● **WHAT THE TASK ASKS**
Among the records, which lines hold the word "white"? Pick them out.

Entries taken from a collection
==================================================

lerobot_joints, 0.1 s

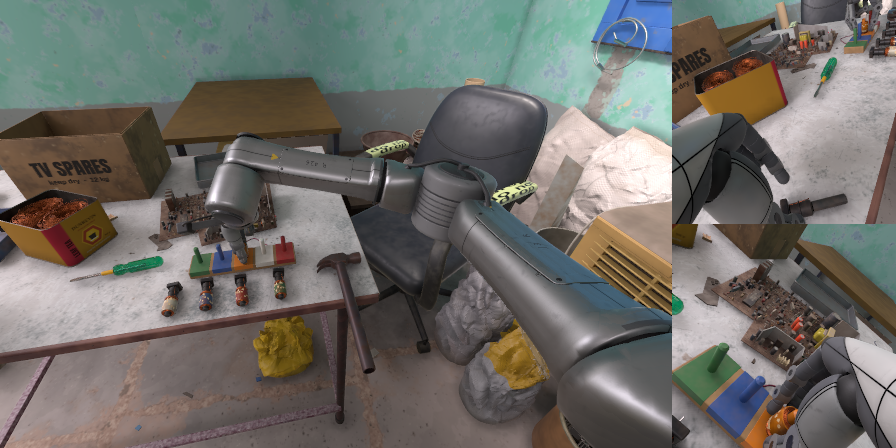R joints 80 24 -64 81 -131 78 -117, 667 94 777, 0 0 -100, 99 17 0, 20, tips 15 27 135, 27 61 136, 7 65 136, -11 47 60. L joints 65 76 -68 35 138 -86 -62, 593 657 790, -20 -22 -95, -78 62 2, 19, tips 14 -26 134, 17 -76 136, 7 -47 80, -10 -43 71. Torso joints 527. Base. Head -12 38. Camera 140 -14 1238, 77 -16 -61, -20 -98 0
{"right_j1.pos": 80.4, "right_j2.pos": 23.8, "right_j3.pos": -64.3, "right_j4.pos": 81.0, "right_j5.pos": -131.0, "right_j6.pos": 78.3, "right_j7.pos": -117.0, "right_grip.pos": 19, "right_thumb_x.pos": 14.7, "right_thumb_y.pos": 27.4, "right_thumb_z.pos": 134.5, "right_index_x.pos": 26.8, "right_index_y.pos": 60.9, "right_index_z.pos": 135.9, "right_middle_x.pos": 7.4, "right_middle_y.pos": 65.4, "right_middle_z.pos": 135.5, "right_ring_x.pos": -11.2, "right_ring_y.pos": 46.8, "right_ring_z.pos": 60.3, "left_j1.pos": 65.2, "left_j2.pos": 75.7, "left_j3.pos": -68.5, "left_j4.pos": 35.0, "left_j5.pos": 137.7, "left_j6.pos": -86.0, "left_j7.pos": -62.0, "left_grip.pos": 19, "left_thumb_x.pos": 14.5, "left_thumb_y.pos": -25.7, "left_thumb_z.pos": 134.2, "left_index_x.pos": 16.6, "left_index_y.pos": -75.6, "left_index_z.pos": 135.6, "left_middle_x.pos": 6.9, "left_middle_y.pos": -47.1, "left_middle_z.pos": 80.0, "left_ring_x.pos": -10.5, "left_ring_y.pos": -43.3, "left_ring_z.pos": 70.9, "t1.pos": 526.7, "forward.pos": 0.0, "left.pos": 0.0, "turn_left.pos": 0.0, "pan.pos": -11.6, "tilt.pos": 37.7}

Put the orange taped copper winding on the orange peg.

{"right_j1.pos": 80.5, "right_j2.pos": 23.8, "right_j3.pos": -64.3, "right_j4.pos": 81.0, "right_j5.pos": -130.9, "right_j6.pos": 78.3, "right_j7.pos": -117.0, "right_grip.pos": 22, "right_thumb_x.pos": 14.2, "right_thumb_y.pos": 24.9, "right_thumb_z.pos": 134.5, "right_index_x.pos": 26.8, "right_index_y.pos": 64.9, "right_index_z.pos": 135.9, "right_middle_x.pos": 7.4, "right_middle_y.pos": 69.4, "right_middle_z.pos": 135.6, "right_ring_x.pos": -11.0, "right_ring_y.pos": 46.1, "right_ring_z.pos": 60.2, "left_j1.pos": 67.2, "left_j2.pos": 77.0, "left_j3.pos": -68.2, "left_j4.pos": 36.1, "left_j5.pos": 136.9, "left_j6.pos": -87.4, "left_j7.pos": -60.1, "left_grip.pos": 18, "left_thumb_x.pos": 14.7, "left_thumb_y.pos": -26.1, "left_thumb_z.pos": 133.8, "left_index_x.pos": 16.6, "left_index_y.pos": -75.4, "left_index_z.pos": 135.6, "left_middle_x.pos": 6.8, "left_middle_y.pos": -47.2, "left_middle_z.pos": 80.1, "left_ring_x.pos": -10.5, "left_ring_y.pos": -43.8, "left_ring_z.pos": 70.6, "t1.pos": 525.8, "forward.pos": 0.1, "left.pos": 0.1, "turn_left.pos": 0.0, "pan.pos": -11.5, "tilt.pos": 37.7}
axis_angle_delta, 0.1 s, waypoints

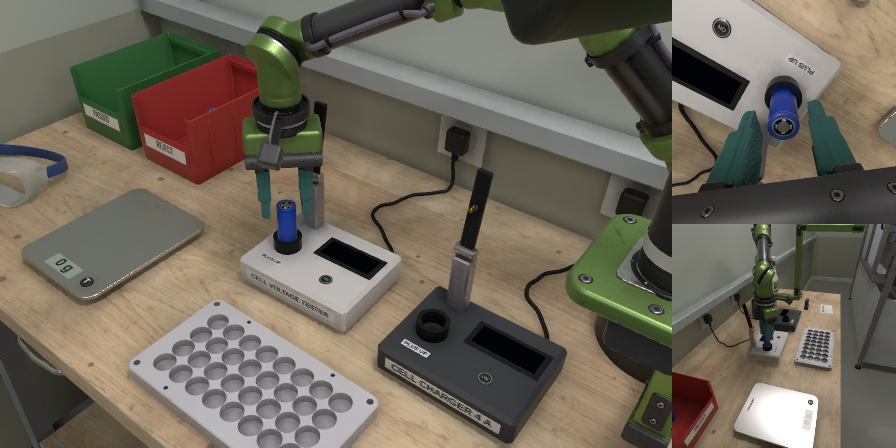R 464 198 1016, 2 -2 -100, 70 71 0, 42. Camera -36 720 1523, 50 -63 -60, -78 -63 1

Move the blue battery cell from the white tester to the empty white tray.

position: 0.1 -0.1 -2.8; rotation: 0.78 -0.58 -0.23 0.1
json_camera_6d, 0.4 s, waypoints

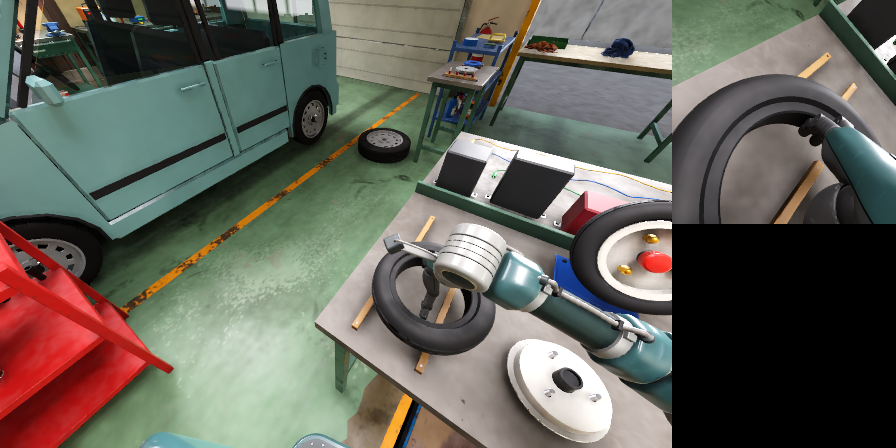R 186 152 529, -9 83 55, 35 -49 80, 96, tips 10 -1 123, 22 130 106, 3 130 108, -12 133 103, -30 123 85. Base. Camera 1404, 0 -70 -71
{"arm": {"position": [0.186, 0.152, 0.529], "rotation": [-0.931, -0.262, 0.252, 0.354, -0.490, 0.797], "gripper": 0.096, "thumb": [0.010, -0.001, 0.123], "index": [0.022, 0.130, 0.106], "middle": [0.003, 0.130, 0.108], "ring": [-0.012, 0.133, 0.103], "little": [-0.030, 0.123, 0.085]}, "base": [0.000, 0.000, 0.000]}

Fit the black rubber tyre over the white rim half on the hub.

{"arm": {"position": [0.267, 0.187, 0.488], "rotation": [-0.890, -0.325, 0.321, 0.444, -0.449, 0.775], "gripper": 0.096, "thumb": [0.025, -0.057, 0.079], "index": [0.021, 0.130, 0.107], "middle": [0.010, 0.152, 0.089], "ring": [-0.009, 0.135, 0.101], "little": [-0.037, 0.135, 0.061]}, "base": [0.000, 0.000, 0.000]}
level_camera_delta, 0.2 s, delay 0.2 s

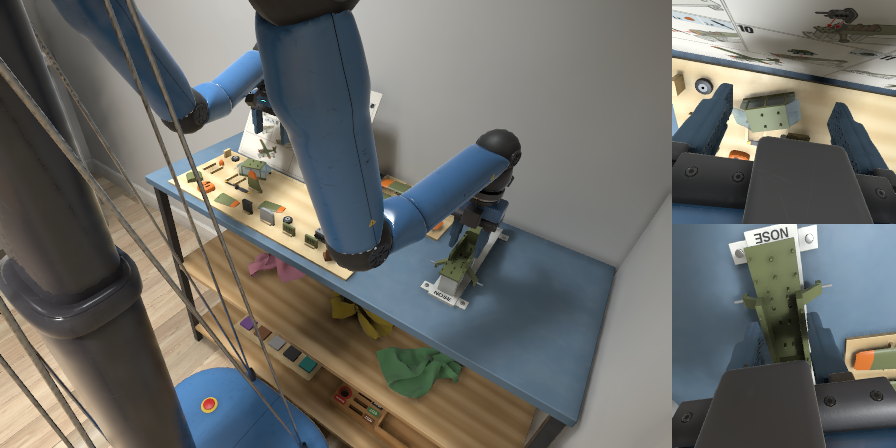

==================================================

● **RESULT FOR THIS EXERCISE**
Move the blue battery cell from the white tester to the empty white tray.
Fit the black rubber tyre over the white rim half on the hub.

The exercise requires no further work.